Außerdem: Wer Grinding in RPGs gegenüber abgelehnt ist, der sei vorgewarnt. Wenn man beim Spielen nicht gerade viel Zeit in Erkundung und Sidequests steckt oder akribisch jeden Gegner auf dem Weg zum finalen Endboss beseitigt, sollte man durchaus damit rechnen, mehrmals im Spiel einige Stunden stur Aufleveln zu müssen. Noch weniger schön ist daran, dass das Leveln in diesem Spiel äußerst schwerfällig und langsam von der Hand geht, wenn man sich nicht gerade auf einen bestimmten Gegnertypus fokussiert.
Die Vermutung liegt nahe, dass die 3DS-Version grinding-lastiger ist, als das PS2-Original, da man ohne die ständigen Zufallskämpfe nicht mehr ausreichend zum Kämpfen gedrängt wird. Man muss sich sein Trainingsprogramm also mehr oder weniger selbständig auferlegen.

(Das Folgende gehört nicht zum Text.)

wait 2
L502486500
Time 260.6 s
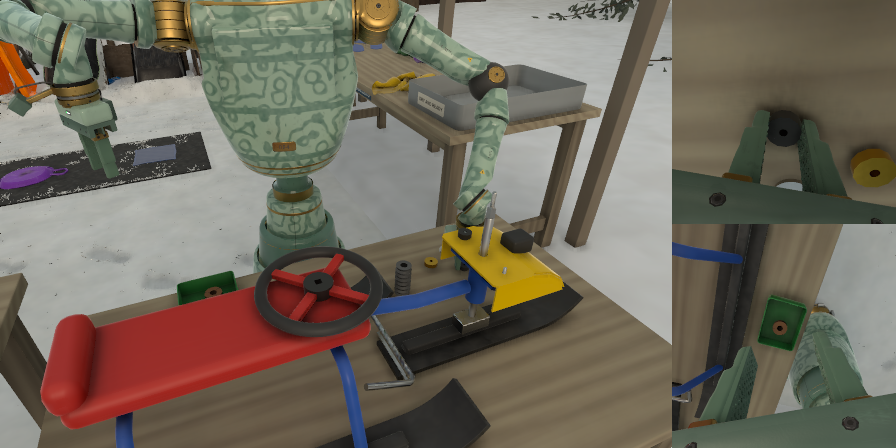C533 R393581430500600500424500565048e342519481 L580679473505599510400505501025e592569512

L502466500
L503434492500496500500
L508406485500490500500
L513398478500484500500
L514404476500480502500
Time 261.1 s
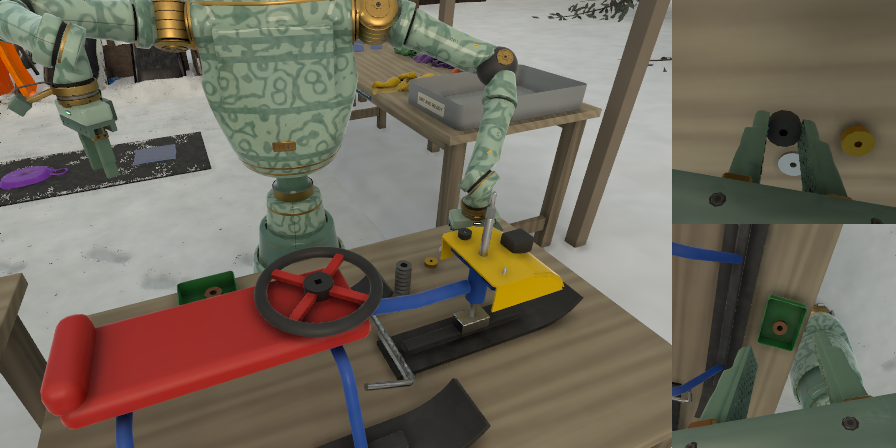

Insgesamt bietet die Hauptquest des Spiels eine Spielzeit von mindestens 50 Stunden, in denen man die meiste Zeit über gut unterhalten ist. Neben der Hauptquest gibt es dann noch diverse Sidequests, wie zum Beispiel optionale Dungeons (teils sogar mit Story-Hintergrund), die Monsterarena, in der man seine rekrutierten Monster in Herausforderungen antreten lassen oder die neu für die 3DS-Version hinzugefügte Fotosafari. In letzterer geht es darum, während des Spiels Schnappschüsse von bestimmten Orten, Gegenständen oder Monstern zu machen, um am Ende Belohnungen für ein gefülltes Fotoalbum zu kassieren. Über den schieren Umfang des Spiels kann man sich also nicht beklagen.

Fazit

Dragon Quest VIII macht auch im Jahr 2017 noch eine mehr als stattliche Figur, auch wenn man ihm seine Herkunft aus einer vergangenen Ära an mehreren Stellen anmerkt. Auf Dauer kann das Spiel für Spieler, die klassische JRPGs nicht mehr ganz so gewohnt sind, durchaus eintönig wirken. Das liegt nicht zuletzt daran, dass man vor allem im späteren Verlauf der Hauptquest durch ein plötzliches Ansteigen des Schwierigkeitsgrads in Bosskämpfen und das daraus resultierende Level-Grinding unnötig ausgebremst wird.
Trotzdem sind die positive Stimmung, die farbenfrohe Ästhetik und der einzigartige Charme Dinge, die einen immer wieder zurück ins Spiel ziehen und geradezu süchtig danach machen, noch ein paar Stunden in diese Welt abzutauchen. Hartgesottenen Fans von klassischen JRPGs, die nichts lieber tun würden, als den ganzen Tag nur Sidequests zu erledigen und den Level ihrer Charaktere zu maximieren, sei das Spiel ohnehin ohne jegliche Einschränkung empfohlen. Schließlich handelt es sich bei Dragon Quest VIII um eines der bedeutendsten und (auch bis heute noch) umfangreichsten JRPGs auf dem Markt. Vor allem gemessen an der Handheld-Konkurrenz bewegt dieses Spiel sich in der obersten Klasse dieses Genres. Lediglich Besitzer der PS2-Version, die ihre Retro-Konsole noch unterm TV stehen haben, sollten sich vielleicht noch einmal durch den Kopf gehen lassen, ob die wenigen neuen Änderungen in der 3DS-Version einen Neukauf des Spiels für sie wert sind.